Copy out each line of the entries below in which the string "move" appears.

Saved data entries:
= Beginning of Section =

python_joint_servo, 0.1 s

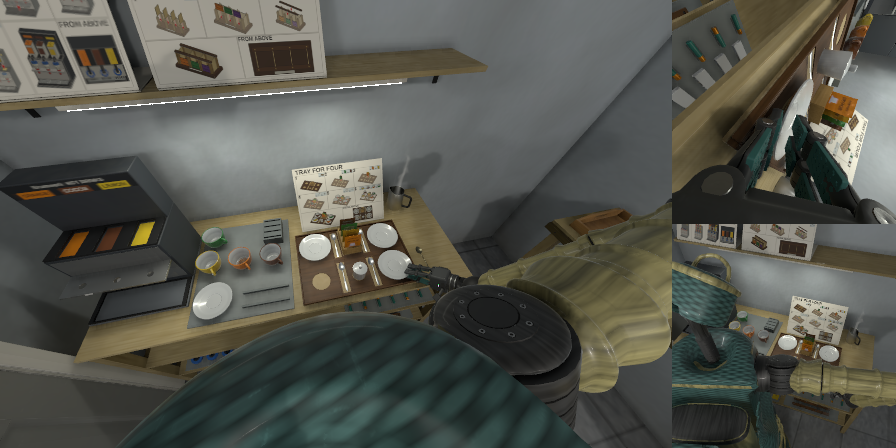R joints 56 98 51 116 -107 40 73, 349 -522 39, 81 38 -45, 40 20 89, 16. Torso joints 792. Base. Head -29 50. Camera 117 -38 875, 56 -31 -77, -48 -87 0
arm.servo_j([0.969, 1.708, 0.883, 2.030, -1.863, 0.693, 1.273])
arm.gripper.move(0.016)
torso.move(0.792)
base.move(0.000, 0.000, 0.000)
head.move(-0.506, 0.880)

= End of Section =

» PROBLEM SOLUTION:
arm.gripper.move(0.016)
torso.move(0.792)
base.move(0.000, 0.000, 0.000)
head.move(-0.506, 0.880)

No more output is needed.